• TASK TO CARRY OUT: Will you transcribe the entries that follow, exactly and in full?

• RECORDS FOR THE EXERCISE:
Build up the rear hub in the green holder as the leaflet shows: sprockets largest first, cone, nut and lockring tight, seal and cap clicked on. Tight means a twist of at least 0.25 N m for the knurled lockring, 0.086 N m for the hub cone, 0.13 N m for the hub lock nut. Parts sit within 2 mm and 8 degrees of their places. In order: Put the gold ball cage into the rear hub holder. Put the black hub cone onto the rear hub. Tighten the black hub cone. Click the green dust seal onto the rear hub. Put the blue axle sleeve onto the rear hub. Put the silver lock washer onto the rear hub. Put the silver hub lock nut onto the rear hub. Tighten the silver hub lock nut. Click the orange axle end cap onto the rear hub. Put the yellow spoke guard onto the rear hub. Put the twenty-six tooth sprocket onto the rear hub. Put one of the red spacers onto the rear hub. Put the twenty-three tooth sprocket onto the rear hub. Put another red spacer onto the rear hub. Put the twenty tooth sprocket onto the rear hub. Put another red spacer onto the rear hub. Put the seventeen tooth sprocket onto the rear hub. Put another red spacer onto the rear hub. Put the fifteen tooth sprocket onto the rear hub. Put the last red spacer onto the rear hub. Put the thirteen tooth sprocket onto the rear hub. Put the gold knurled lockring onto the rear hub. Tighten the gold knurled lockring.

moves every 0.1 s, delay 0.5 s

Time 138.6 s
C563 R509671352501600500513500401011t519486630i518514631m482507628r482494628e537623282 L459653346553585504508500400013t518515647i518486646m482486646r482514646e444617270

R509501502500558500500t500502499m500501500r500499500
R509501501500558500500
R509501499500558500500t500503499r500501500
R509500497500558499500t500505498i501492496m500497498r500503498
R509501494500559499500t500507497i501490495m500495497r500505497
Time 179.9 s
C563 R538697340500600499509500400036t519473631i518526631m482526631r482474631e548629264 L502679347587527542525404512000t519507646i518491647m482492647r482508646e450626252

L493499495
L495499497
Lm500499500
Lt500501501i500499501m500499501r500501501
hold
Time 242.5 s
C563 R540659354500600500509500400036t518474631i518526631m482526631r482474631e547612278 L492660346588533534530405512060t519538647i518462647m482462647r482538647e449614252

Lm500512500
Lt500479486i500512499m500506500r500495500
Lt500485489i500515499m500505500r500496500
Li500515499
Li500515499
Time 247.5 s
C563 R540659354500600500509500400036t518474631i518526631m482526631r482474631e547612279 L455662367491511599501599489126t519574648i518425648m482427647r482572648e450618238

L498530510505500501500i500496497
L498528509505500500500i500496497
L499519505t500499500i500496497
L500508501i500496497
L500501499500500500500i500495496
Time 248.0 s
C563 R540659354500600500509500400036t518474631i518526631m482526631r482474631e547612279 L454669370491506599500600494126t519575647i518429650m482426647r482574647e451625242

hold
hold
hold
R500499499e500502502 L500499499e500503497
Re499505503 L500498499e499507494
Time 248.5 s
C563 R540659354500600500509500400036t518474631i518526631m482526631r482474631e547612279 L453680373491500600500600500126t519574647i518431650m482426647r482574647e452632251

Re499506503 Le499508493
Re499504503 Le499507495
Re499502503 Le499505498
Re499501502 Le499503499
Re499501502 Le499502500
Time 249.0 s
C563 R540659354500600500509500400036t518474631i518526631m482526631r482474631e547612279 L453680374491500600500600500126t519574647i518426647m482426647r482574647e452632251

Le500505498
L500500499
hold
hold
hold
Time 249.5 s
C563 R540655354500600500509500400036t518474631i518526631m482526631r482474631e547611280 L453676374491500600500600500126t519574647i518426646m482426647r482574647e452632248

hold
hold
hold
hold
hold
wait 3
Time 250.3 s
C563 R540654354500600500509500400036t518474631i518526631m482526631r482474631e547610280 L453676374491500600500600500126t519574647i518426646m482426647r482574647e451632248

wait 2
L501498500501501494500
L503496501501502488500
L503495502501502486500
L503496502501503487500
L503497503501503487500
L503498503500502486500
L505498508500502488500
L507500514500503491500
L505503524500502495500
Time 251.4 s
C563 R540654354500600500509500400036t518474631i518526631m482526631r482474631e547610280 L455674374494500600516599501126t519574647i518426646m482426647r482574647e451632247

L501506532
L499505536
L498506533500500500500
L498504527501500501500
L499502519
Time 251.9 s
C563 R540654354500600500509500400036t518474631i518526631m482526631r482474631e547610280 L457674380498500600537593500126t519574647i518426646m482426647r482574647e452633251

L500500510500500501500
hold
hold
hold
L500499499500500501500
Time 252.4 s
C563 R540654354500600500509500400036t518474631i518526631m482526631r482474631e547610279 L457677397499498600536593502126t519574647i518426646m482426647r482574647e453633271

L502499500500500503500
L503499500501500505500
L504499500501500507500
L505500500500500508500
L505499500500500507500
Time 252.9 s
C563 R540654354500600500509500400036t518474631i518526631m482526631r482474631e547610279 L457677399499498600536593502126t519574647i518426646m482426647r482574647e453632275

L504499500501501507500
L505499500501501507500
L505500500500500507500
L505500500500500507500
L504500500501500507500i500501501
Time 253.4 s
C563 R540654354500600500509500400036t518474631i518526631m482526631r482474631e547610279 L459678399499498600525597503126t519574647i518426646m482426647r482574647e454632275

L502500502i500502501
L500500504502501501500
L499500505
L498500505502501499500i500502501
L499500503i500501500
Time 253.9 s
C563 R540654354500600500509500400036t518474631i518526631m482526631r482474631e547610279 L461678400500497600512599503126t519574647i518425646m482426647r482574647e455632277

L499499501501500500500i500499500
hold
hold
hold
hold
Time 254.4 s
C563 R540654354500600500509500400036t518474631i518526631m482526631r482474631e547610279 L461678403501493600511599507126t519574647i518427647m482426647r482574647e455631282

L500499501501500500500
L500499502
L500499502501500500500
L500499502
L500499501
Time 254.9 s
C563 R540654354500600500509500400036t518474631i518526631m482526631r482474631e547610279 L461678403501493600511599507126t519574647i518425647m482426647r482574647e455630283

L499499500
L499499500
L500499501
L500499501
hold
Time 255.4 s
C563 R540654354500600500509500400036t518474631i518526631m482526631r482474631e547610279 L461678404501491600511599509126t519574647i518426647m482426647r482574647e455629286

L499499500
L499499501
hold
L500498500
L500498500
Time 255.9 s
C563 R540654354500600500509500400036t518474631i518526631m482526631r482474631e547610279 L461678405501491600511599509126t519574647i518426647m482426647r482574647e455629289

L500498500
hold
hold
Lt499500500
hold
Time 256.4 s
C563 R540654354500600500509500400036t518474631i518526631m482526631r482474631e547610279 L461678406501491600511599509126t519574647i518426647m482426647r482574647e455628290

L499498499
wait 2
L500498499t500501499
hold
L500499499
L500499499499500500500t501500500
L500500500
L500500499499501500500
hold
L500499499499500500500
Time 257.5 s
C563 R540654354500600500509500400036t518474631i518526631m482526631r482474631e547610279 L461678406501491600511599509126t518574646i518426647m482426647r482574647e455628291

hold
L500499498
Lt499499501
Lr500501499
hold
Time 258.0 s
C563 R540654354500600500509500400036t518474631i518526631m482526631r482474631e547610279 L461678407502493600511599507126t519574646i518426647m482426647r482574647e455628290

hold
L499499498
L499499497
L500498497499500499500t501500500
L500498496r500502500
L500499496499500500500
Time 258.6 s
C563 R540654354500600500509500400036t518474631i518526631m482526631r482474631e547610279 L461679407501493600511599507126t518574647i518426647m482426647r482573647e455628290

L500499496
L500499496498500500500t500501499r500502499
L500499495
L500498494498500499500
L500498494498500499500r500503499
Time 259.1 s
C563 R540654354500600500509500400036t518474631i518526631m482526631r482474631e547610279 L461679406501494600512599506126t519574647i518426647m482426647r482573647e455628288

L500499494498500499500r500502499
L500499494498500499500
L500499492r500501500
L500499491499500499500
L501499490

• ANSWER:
Build up the rear hub in the green holder as the leaflet shows: sprockets largest first, cone, nut and lockring tight, seal and cap clicked on. Tight means a twist of at least 0.25 N m for the knurled lockring, 0.086 N m for the hub cone, 0.13 N m for the hub lock nut. Parts sit within 2 mm and 8 degrees of their places. In order: Put the gold ball cage into the rear hub holder. Put the black hub cone onto the rear hub. Tighten the black hub cone. Click the green dust seal onto the rear hub. Put the blue axle sleeve onto the rear hub. Put the silver lock washer onto the rear hub. Put the silver hub lock nut onto the rear hub. Tighten the silver hub lock nut. Click the orange axle end cap onto the rear hub. Put the yellow spoke guard onto the rear hub. Put the twenty-six tooth sprocket onto the rear hub. Put one of the red spacers onto the rear hub. Put the twenty-three tooth sprocket onto the rear hub. Put another red spacer onto the rear hub. Put the twenty tooth sprocket onto the rear hub. Put another red spacer onto the rear hub. Put the seventeen tooth sprocket onto the rear hub. Put another red spacer onto the rear hub. Put the fifteen tooth sprocket onto the rear hub. Put the last red spacer onto the rear hub. Put the thirteen tooth sprocket onto the rear hub. Put the gold knurled lockring onto the rear hub. Tighten the gold knurled lockring.

moves every 0.1 s, delay 0.5 s

Time 138.6 s
C563 R509671352501600500513500401011t519486630i518514631m482507628r482494628e537623282 L459653346553585504508500400013t518515647i518486646m482486646r482514646e444617270

R509501502500558500500t500502499m500501500r500499500
R509501501500558500500
R509501499500558500500t500503499r500501500
R509500497500558499500t500505498i501492496m500497498r500503498
R509501494500559499500t500507497i501490495m500495497r500505497
Time 179.9 s
C563 R538697340500600499509500400036t519473631i518526631m482526631r482474631e548629264 L502679347587527542525404512000t519507646i518491647m482492647r482508646e450626252

L493499495
L495499497
Lm500499500
Lt500501501i500499501m500499501r500501501
hold
Time 242.5 s
C563 R540659354500600500509500400036t518474631i518526631m482526631r482474631e547612278 L492660346588533534530405512060t519538647i518462647m482462647r482538647e449614252

Lm500512500
Lt500479486i500512499m500506500r500495500
Lt500485489i500515499m500505500r500496500
Li500515499
Li500515499
Time 247.5 s
C563 R540659354500600500509500400036t518474631i518526631m482526631r482474631e547612279 L455662367491511599501599489126t519574648i518425648m482427647r482572648e450618238

L498530510505500501500i500496497
L498528509505500500500i500496497
L499519505t500499500i500496497
L500508501i500496497
L500501499500500500500i500495496
Time 248.0 s
C563 R540659354500600500509500400036t518474631i518526631m482526631r482474631e547612279 L454669370491506599500600494126t519575647i518429650m482426647r482574647e451625242

hold
hold
hold
R500499499e500502502 L500499499e500503497
Re499505503 L500498499e499507494
Time 248.5 s
C563 R540659354500600500509500400036t518474631i518526631m482526631r482474631e547612279 L453680373491500600500600500126t519574647i518431650m482426647r482574647e452632251

Re499506503 Le499508493
Re499504503 Le499507495
Re499502503 Le499505498
Re499501502 Le499503499
Re499501502 Le499502500
Time 249.0 s
C563 R540659354500600500509500400036t518474631i518526631m482526631r482474631e547612279 L453680374491500600500600500126t519574647i518426647m482426647r482574647e452632251

Le500505498
L500500499
hold
hold
hold
Time 249.5 s
C563 R540655354500600500509500400036t518474631i518526631m482526631r482474631e547611280 L453676374491500600500600500126t519574647i518426646m482426647r482574647e452632248

hold
hold
hold
hold
hold
wait 3
Time 250.3 s
C563 R540654354500600500509500400036t518474631i518526631m482526631r482474631e547610280 L453676374491500600500600500126t519574647i518426646m482426647r482574647e451632248

wait 2
L501498500501501494500
L503496501501502488500
L503495502501502486500
L503496502501503487500
L503497503501503487500
L503498503500502486500
L505498508500502488500
L507500514500503491500
L505503524500502495500
Time 251.4 s
C563 R540654354500600500509500400036t518474631i518526631m482526631r482474631e547610280 L455674374494500600516599501126t519574647i518426646m482426647r482574647e451632247

L501506532
L499505536
L498506533500500500500
L498504527501500501500
L499502519
Time 251.9 s
C563 R540654354500600500509500400036t518474631i518526631m482526631r482474631e547610280 L457674380498500600537593500126t519574647i518426646m482426647r482574647e452633251

L500500510500500501500
hold
hold
hold
L500499499500500501500
Time 252.4 s
C563 R540654354500600500509500400036t518474631i518526631m482526631r482474631e547610279 L457677397499498600536593502126t519574647i518426646m482426647r482574647e453633271

L502499500500500503500
L503499500501500505500
L504499500501500507500
L505500500500500508500
L505499500500500507500
Time 252.9 s
C563 R540654354500600500509500400036t518474631i518526631m482526631r482474631e547610279 L457677399499498600536593502126t519574647i518426646m482426647r482574647e453632275

L504499500501501507500
L505499500501501507500
L505500500500500507500
L505500500500500507500
L504500500501500507500i500501501
Time 253.4 s
C563 R540654354500600500509500400036t518474631i518526631m482526631r482474631e547610279 L459678399499498600525597503126t519574647i518426646m482426647r482574647e454632275

L502500502i500502501
L500500504502501501500
L499500505
L498500505502501499500i500502501
L499500503i500501500
Time 253.9 s
C563 R540654354500600500509500400036t518474631i518526631m482526631r482474631e547610279 L461678400500497600512599503126t519574647i518425646m482426647r482574647e455632277

L499499501501500500500i500499500
hold
hold
hold
hold
Time 254.4 s
C563 R540654354500600500509500400036t518474631i518526631m482526631r482474631e547610279 L461678403501493600511599507126t519574647i518427647m482426647r482574647e455631282

L500499501501500500500
L500499502
L500499502501500500500
L500499502
L500499501
Time 254.9 s
C563 R540654354500600500509500400036t518474631i518526631m482526631r482474631e547610279 L461678403501493600511599507126t519574647i518425647m482426647r482574647e455630283

L499499500
L499499500
L500499501
L500499501
hold
Time 255.4 s
C563 R540654354500600500509500400036t518474631i518526631m482526631r482474631e547610279 L461678404501491600511599509126t519574647i518426647m482426647r482574647e455629286

L499499500
L499499501
hold
L500498500
L500498500
Time 255.9 s
C563 R540654354500600500509500400036t518474631i518526631m482526631r482474631e547610279 L461678405501491600511599509126t519574647i518426647m482426647r482574647e455629289

L500498500
hold
hold
Lt499500500
hold
Time 256.4 s
C563 R540654354500600500509500400036t518474631i518526631m482526631r482474631e547610279 L461678406501491600511599509126t519574647i518426647m482426647r482574647e455628290

L499498499
wait 2
L500498499t500501499
hold
L500499499
L500499499499500500500t501500500
L500500500
L500500499499501500500
hold
L500499499499500500500
Time 257.5 s
C563 R540654354500600500509500400036t518474631i518526631m482526631r482474631e547610279 L461678406501491600511599509126t518574646i518426647m482426647r482574647e455628291

hold
L500499498
Lt499499501
Lr500501499
hold
Time 258.0 s
C563 R540654354500600500509500400036t518474631i518526631m482526631r482474631e547610279 L461678407502493600511599507126t519574646i518426647m482426647r482574647e455628290

hold
L499499498
L499499497
L500498497499500499500t501500500
L500498496r500502500
L500499496499500500500
Time 258.6 s
C563 R540654354500600500509500400036t518474631i518526631m482526631r482474631e547610279 L461679407501493600511599507126t518574647i518426647m482426647r482573647e455628290

L500499496
L500499496498500500500t500501499r500502499
L500499495
L500498494498500499500
L500498494498500499500r500503499
Time 259.1 s
C563 R540654354500600500509500400036t518474631i518526631m482526631r482474631e547610279 L461679406501494600512599506126t519574647i518426647m482426647r482573647e455628288

L500499494498500499500r500502499
L500499494498500499500
L500499492r500501500
L500499491499500499500
L501499490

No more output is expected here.